The average price of buying a bank exceeded twice book value during October, a threshold that typically has signaled that deals are becoming too expensive.
During the month, an extraordinary seven transactions were unveiled at prices equal to more than two times the book value of the purchase target. That included the largest deal, the planned purchase of Mark Twain Bancshares by Mercantile Bancorp. at 2.8 times book.
In October, the average price tag of a bank merger was 204.1% of book value, according to data provided by SNL Securities. That is up from 199.1 in the third quarter and significantly above the 187.2 level during the fourth quarter a year ago.
Viewed as a multiple of the seller's earnings, merger prices are also up, to 17 times the selling bank's earnings in October versus only 15.9 times those profits in the busy fourth quarter last year.
Are deals becoming too pricey?
Few Wall Street watchers of the industry are willing to say so, including George M. Salem of Gerard Klauer Mattison & Co., who has previously suggested that deal prices will slide as independent banks become less valuable to bigger banks.
"Bank stocks have been running very strongly, up about 30% this year," he noted. "With the water level up by that much, it's not hard to expect the high tides to be higher" when it comes to mergers.
"A lot of what we've seen recently are in-market deals with big cost savings that should make those deals pay off," the analyst said. Besides the Mercantile-Mark Twain transaction in the St. Louis market, he referred to last week's announcement that Southern National Corp. will acquire United Carolina Bancshares for 2.85 times book.
Some analysts also think the NationsBank Corp. deal to buy Boatmen's Bancshares, announced Aug. 30, upped the ante by showing that a target bank's excess capital can help the buyer handle a deal price that once would have been regarded as too large.
If this banking industry version of the leveraged buyout becomes more common, along with mergers of equals, the number of deals seems likely to increase.
Mr. Salem also expects dealmaking to remain strong, but at the same time he continues to anticipate that deal values will decline, once the industry's revenues and related fundamentals flatten out.
"It is still my opinion that most of the larger banks either have full bellies or simply just no appetite" for acquisitions right now, he said last week.

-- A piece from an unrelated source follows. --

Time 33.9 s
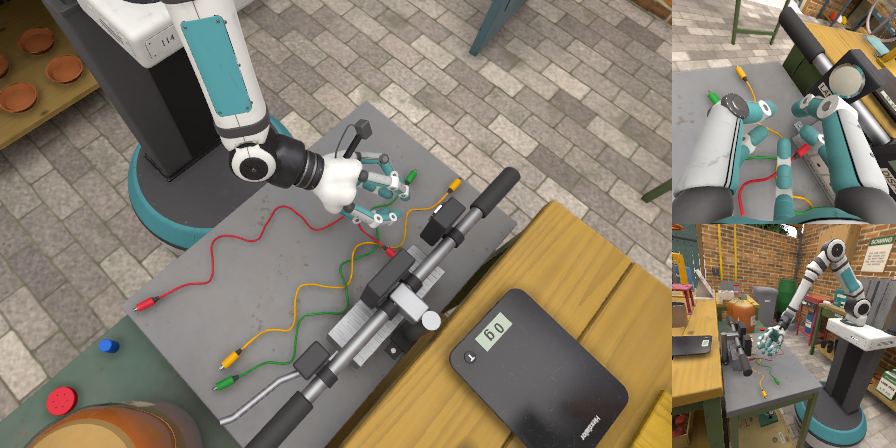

"Wells Fargo, Chase Manhattan, First Chicago NBD, Citicorp and BankAmerica are all in that category," he noted. "NationsBank was the obvious exception all year, because it hadn't done that much before Boatmen's."
He said in a recent report that he believes that in the longer run the advantages of bigness will place smaller franchises at an increasing disadvantage. "As organizations become larger, their ability to grow increases, especially as smaller players succumb to the necessity of selling out, due to squeezed profits," he said.
"In short, the price of playing the game is rising and fewer bank holding companies can afford to keep pace," Mr. Salem said.
Several other analysts have offered similar views, notably J. Richard Fredericks of Montgomery Securities, San Francisco. He offered customers a roster of "Darwinian banks" likely to survive the evolution of the industry.
But the advantages of bigness in banking are now more apparent than ever, Mr. Salem noted. He especially cited three ways that scale provides a clear edge:
*Greater market capitalization affords larger banks the advantage in merger bidding because they can afford to pay more. And, other things being equal, size lessens or prevents dilution.
*As top managers are increasingly compensated with stock, large banks with attractive equity gain an edge in retaining talent and luring away first-rate managers from competitors.
*Large corporate customers prefer to do business with banks that have a large equity capital base, which demonstrates strength and lets the bank commit more capital to lending and underwriting.